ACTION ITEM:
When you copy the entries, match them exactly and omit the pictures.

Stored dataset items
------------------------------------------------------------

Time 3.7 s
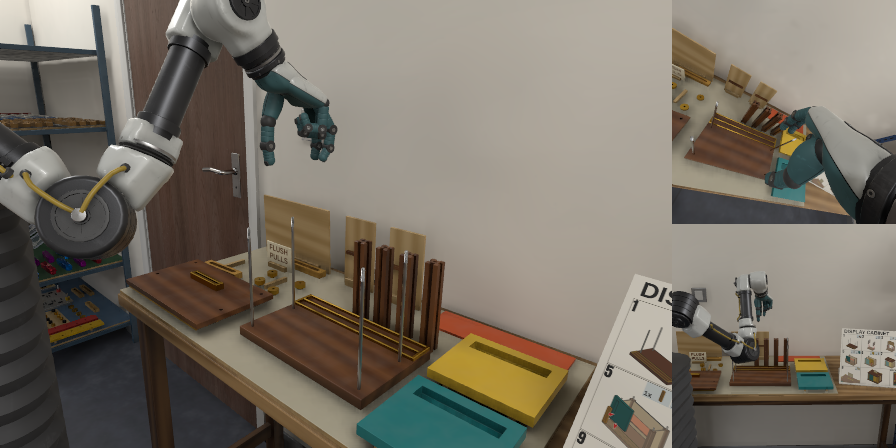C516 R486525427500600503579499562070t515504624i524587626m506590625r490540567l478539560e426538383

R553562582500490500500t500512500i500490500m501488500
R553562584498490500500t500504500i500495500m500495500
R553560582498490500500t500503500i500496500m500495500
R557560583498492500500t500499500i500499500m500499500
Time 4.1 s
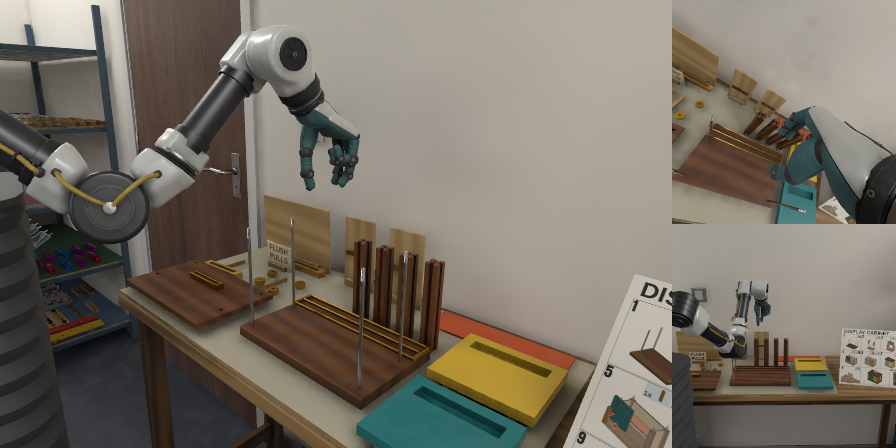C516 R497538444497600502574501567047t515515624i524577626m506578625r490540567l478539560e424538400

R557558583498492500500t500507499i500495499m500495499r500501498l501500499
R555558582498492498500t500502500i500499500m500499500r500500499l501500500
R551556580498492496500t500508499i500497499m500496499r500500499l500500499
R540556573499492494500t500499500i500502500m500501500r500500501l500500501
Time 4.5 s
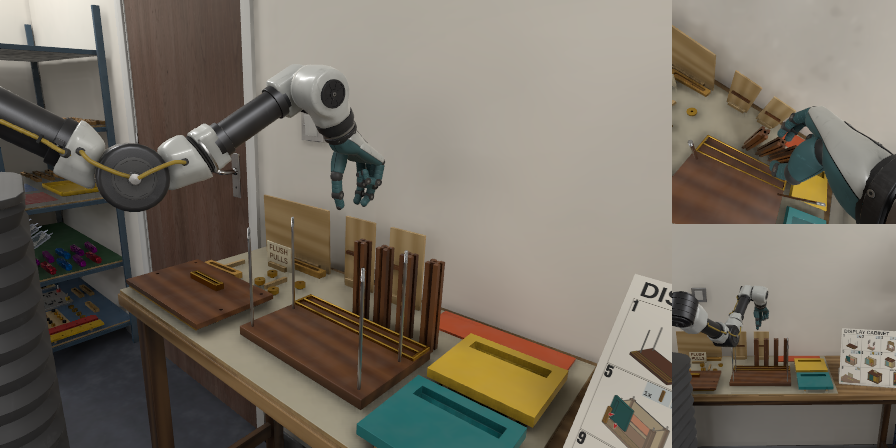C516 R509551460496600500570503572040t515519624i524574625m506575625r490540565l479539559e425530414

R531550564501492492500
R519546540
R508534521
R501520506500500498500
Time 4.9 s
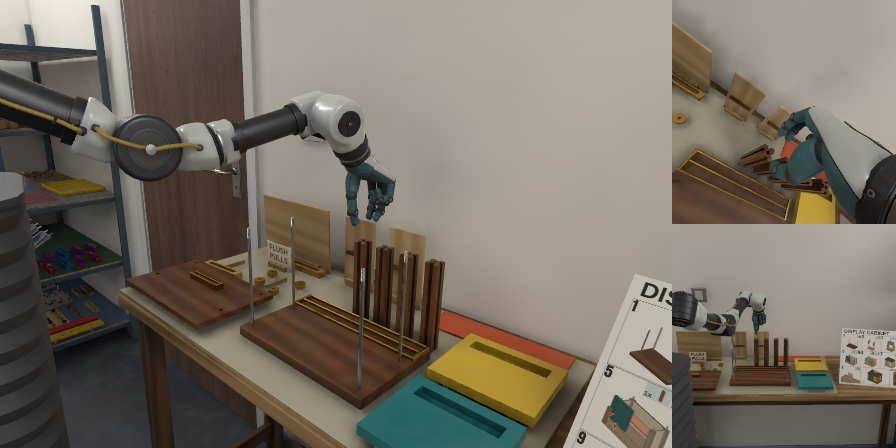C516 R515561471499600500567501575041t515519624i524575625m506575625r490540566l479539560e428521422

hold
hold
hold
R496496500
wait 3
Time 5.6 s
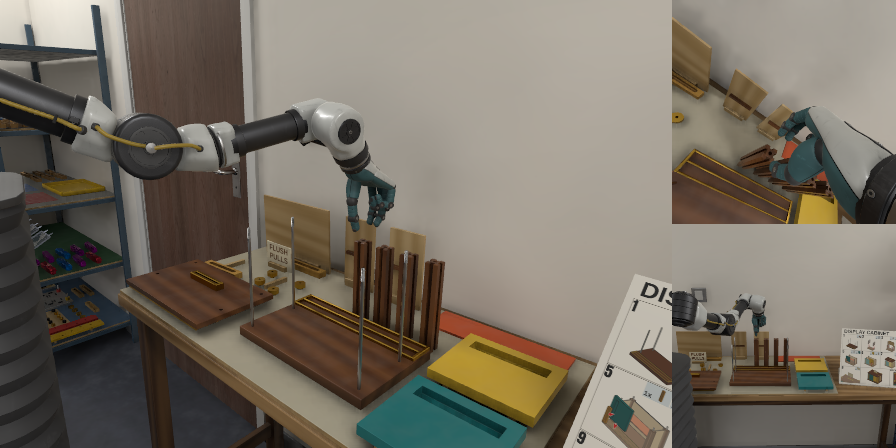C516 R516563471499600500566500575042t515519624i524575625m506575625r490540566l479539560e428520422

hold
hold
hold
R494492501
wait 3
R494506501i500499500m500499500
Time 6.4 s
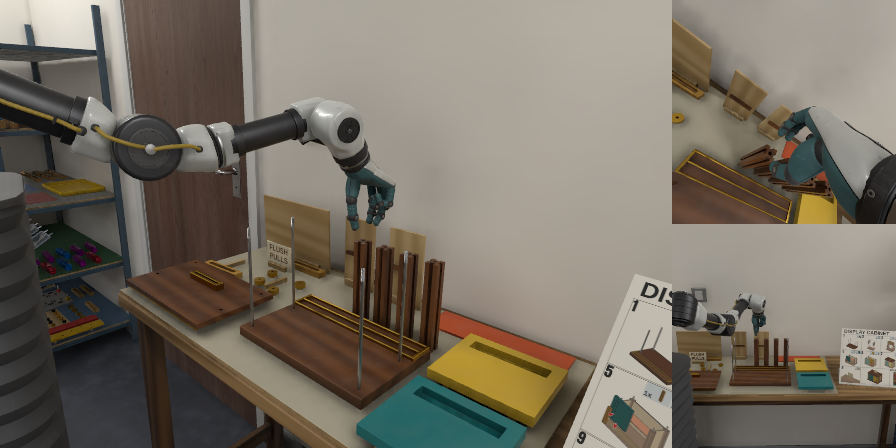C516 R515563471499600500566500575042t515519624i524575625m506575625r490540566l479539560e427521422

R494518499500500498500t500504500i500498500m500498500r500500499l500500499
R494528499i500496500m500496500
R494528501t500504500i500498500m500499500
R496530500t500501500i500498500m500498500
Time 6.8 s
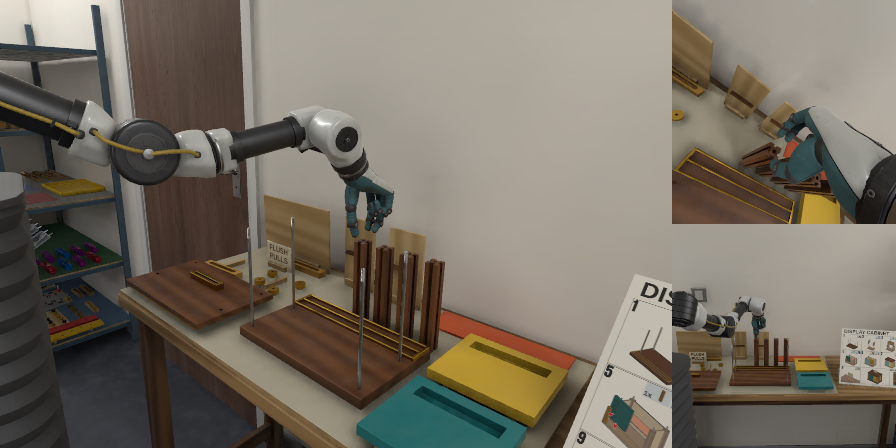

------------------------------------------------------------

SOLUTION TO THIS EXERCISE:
Time 3.7 s
C516 R486525427500600503579499562070t515504624i524587626m506590625r490540567l478539560e426538383

R553562582500490500500t500512500i500490500m501488500
R553562584498490500500t500504500i500495500m500495500
R553560582498490500500t500503500i500496500m500495500
R557560583498492500500t500499500i500499500m500499500
Time 4.1 s
C516 R497538444497600502574501567047t515515624i524577626m506578625r490540567l478539560e424538400

R557558583498492500500t500507499i500495499m500495499r500501498l501500499
R555558582498492498500t500502500i500499500m500499500r500500499l501500500
R551556580498492496500t500508499i500497499m500496499r500500499l500500499
R540556573499492494500t500499500i500502500m500501500r500500501l500500501
Time 4.5 s
C516 R509551460496600500570503572040t515519624i524574625m506575625r490540565l479539559e425530414

R531550564501492492500
R519546540
R508534521
R501520506500500498500
Time 4.9 s
C516 R515561471499600500567501575041t515519624i524575625m506575625r490540566l479539560e428521422

hold
hold
hold
R496496500
wait 3
Time 5.6 s
C516 R516563471499600500566500575042t515519624i524575625m506575625r490540566l479539560e428520422

hold
hold
hold
R494492501
wait 3
R494506501i500499500m500499500
Time 6.4 s
C516 R515563471499600500566500575042t515519624i524575625m506575625r490540566l479539560e427521422

R494518499500500498500t500504500i500498500m500498500r500500499l500500499
R494528499i500496500m500496500
R494528501t500504500i500498500m500499500
R496530500t500501500i500498500m500498500
Time 6.8 s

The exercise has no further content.